Der Schwerpunkt in der Stufe 3 ist die Kommunikation. Die notwendigen Tools wurden in Stufe 1 eingeführt und in Stufe 2 gefestigt. Mit den kooperativen Aufträgen sollten jetzt weitere Tools für die Kommunikation sowie für die gemeinschaftliche Arbeit eingeführt werden. Bereits im Vorfeld der Nutzung ist auf eventuell auftretende “technische Schwierigkeiten” hinzuweisen, um motivierend auf die Lernenden einzuwirken. Die Arbeit des E-Moderators hat in den Bereichen der Aufgabenauswahl, der Gruppengestaltung, der Quellensammlung und der Tools eine große Bedeutung. Ihm muss es nämlich gelingen, die Aufgabenstellung auf der Grundlage der in den Stufen 2 und 3 gesammelten Informationen über die Lernenden so zu formulieren, dass ein erfolgsorientiertes Lernklima erzeugt wird. Dieser anzustrebende Erfolg in der Stufe 3 kann sich ebenfalls nur dann abzeichnen, wenn es dem E-Moderator gelingt, bei den Lernenden der Gruppen eine gleichmäßige Informationsaustausch-Aktivität zu entwickeln. Die in diesem Zusammenhang auftauchenden Verhaltensweisen “Lurking” oder “Zaungast” verlangen besondere Konsequenzen: Der E-Moderator wird die Gründe für die “Lurking-Aktivität” ermitteln und mit motivierenden Mitteln entgegenwirken; im Bedarfsfall wird er zu einem späteren Zeitpunkt innerhalb des Kurses Aktivitäten abfordern.

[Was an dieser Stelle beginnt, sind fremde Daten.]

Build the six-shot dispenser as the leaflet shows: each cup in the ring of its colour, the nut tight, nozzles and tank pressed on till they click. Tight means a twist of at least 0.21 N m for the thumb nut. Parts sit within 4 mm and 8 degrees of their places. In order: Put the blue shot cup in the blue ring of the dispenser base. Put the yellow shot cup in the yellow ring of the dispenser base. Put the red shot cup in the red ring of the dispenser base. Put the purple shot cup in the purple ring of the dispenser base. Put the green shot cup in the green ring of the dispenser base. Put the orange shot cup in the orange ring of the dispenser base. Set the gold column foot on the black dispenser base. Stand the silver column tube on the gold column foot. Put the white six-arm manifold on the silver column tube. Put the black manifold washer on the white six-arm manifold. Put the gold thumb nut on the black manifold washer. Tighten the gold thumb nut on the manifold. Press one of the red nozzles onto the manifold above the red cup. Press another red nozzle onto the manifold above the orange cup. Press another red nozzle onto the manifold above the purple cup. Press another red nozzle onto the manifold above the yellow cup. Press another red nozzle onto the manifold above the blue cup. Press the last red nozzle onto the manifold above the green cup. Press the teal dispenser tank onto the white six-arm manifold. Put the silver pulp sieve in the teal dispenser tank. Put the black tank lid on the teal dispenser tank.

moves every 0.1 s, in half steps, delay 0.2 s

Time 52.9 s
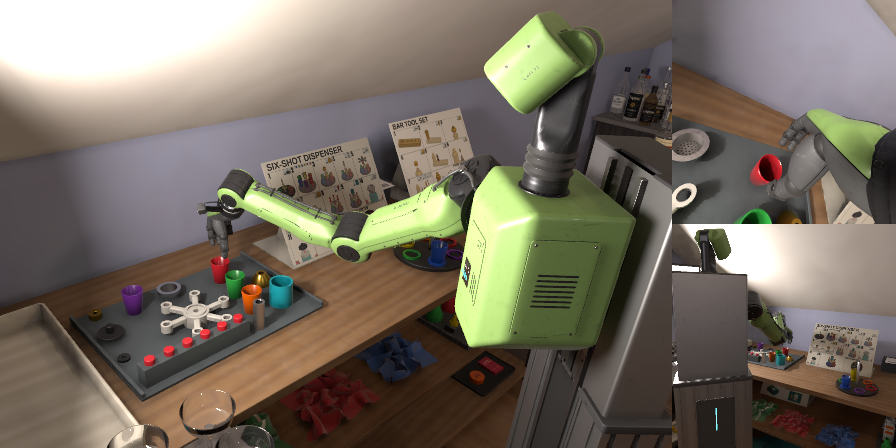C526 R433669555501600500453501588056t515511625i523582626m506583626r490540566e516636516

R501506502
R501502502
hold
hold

Häufig werden in dieser Stufe 3 Unterschiede zwischen der Online- und der Face-to-Face-Kommunikation auftreten. Die Unterschiede sind durch die Asynchronität der Kommunikation und durch fehlende nonverbale Merkmale gekennzeichnet. Der E-Moderator kann hier zusätzliche E-tivities einbringen. Als Beispiele werden genannt: die Festlegung der Rede-Reihenfolge in virtuellen Klassenzimmern, die Arbeit mit Emoticons oder die Vereinbarung von Zeichen und Symbolen, um Anfang und Ende der Gespräche zu kennzeichnen. Die Regeln der Kommunikation müssen bekannt und von den Lernenden akzeptiert werden.

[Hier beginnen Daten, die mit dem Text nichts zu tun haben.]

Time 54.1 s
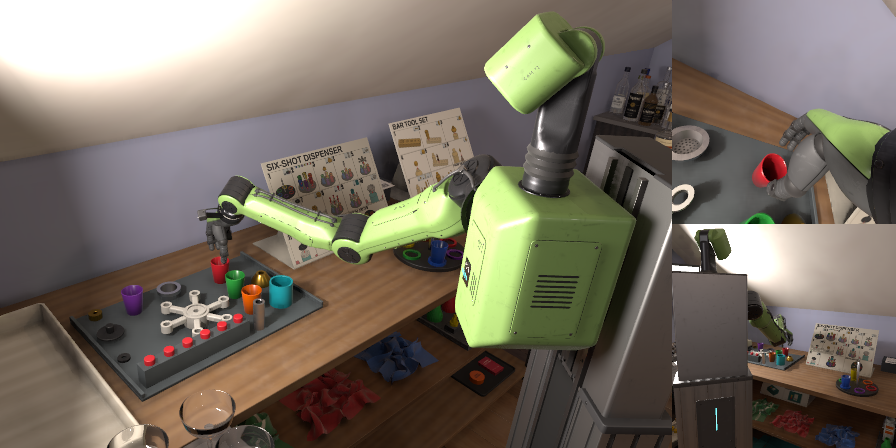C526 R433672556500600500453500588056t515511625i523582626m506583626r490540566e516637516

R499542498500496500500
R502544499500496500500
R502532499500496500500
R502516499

An dieser Stelle sind Bemerkungen zur Disziplin innerhalb des Kurses notwendig. Zu dieser Disziplin gehören neben einem umgänglichen Schreibstil und einem freundlichen Informationsaustausch auch die deutliche und eindeutige Formulierung von Informationen und Kommunikationsinhalten. Diese Disziplin gilt für alle Rollen im Onlinekurs. Salmon spricht in ihren Beispielen mit dem Zeitfaktor noch einen weiteren Unterschied zwischen Face-to-Face- und Online-Kommunikation an. Die Online-Kommunikation kann in der Anfangsphase noch von vielen Rückfragen geprägt sein, bevor ein Ergebnis vorliegt. Stelle ich einem Lernenden eine Frage, so kann ich bei der Face-to-Face-Kommunikation sofort eine Antwort hören oder sehen, und sei es nur ein “äh” oder die Farbänderung in seinem Gesicht. In dieser Situation könnte man mit einer abgewandelt gestellten Frage reagieren. Erhalte ich in einer Online-Kommunikation keine Antwort, so können die Gründe vielfältig sein, zum Beispiel kann ein technisches Problem vorliegen.

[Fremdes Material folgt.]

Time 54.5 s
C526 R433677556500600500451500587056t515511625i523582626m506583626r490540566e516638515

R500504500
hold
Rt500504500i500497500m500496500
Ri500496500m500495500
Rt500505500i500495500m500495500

Auf eine Besonderheit sollte der E-Moderator hinweisen. Als Beispiel sei hier Skype erwähnt. Hier kann ich ungewünschte Gesprächspartner von der Kommunikation ausschließen, indem ich sie “blockiere”. Aber dieses Problem ist auch in Präsenzkursen vorhanden. Erkennbar wird so eine Situation, wenn verschiedene Lernende Forenbeiträge schreiben oder Fragen formulieren. Die einen bekommen sofort eine Antwort, andere oder Einzelne bekommen keine Antwort. Extrem wird die Situation, wenn ein “Liebling” dieselbe nicht beantwortete Frage noch einmal stellt und diese gleich beantwortet bekommt.
Salmon beschreibt diese Sachverhalte mit der Konzentration auf kritische Kompetenzen der E-Moderation.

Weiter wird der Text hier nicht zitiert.